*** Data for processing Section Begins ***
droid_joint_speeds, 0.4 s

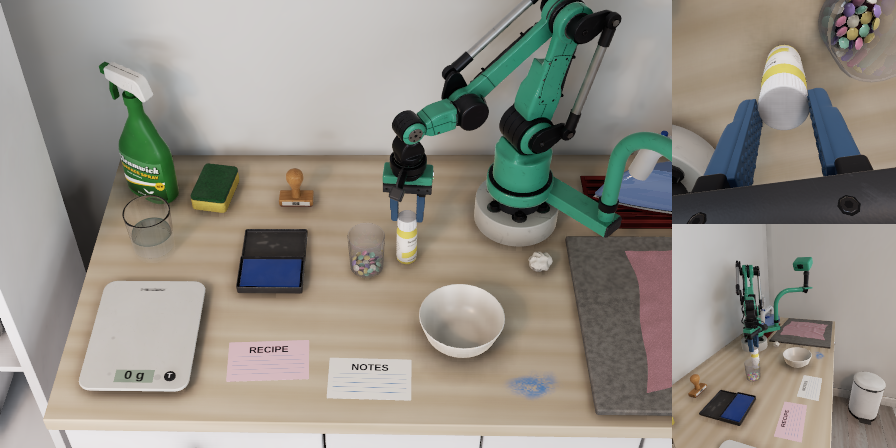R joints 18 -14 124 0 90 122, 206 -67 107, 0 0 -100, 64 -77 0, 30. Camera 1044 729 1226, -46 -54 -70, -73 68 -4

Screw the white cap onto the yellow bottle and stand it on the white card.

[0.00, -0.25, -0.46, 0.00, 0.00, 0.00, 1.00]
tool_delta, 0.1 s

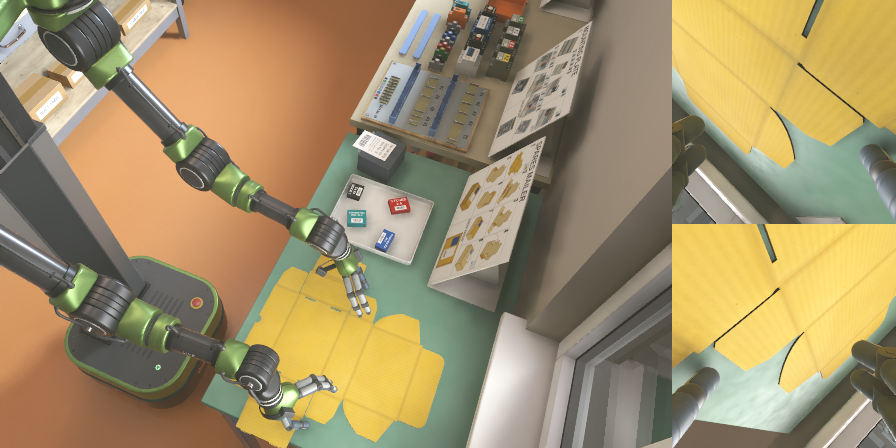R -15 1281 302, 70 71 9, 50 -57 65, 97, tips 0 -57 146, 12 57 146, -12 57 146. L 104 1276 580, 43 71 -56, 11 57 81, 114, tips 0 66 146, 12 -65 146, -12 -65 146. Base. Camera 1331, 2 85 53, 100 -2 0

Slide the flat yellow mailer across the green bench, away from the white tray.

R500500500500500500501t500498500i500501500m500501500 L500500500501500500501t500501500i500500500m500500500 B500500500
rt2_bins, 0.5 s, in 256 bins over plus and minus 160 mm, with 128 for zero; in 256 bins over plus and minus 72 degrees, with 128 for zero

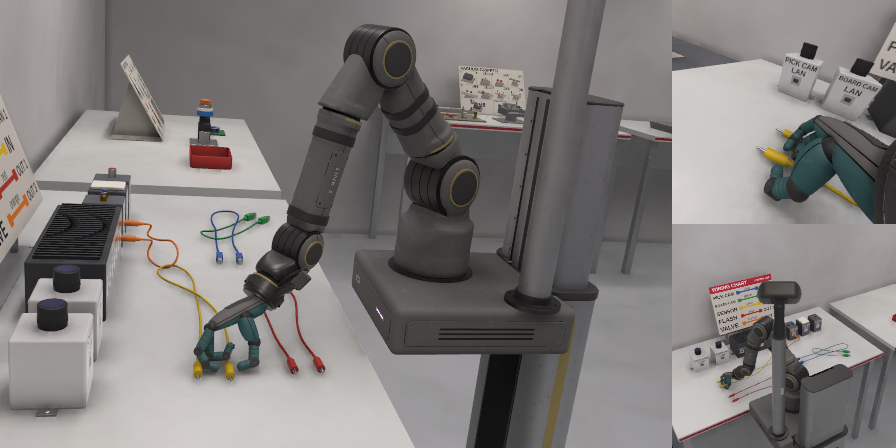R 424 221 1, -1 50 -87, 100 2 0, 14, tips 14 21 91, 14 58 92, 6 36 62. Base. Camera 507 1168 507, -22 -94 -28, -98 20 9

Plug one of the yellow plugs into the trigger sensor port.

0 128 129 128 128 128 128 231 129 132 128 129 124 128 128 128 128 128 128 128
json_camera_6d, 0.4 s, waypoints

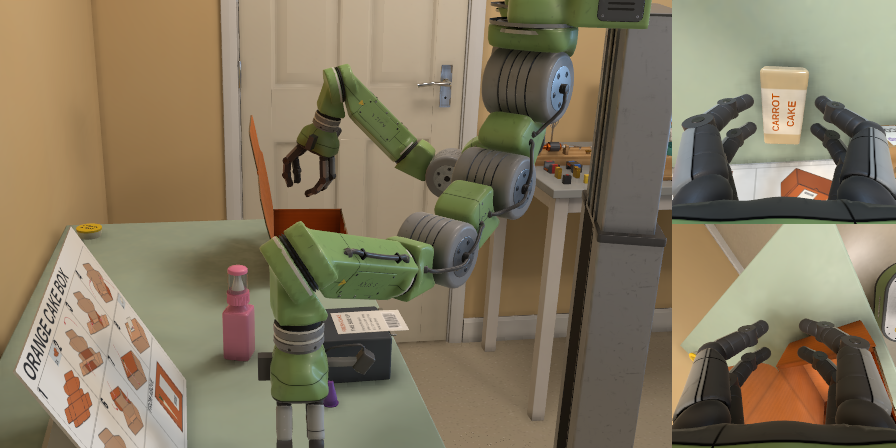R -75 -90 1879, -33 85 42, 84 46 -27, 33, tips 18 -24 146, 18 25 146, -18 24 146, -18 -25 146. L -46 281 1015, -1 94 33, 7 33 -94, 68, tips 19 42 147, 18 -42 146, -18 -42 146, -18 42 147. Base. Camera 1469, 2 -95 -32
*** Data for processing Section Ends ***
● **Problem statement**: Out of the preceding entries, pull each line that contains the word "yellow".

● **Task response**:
Screw the white cap onto the yellow bottle and stand it on the white card.
Slide the flat yellow mailer across the green bench, away from the white tray.
Plug one of the yellow plugs into the trigger sensor port.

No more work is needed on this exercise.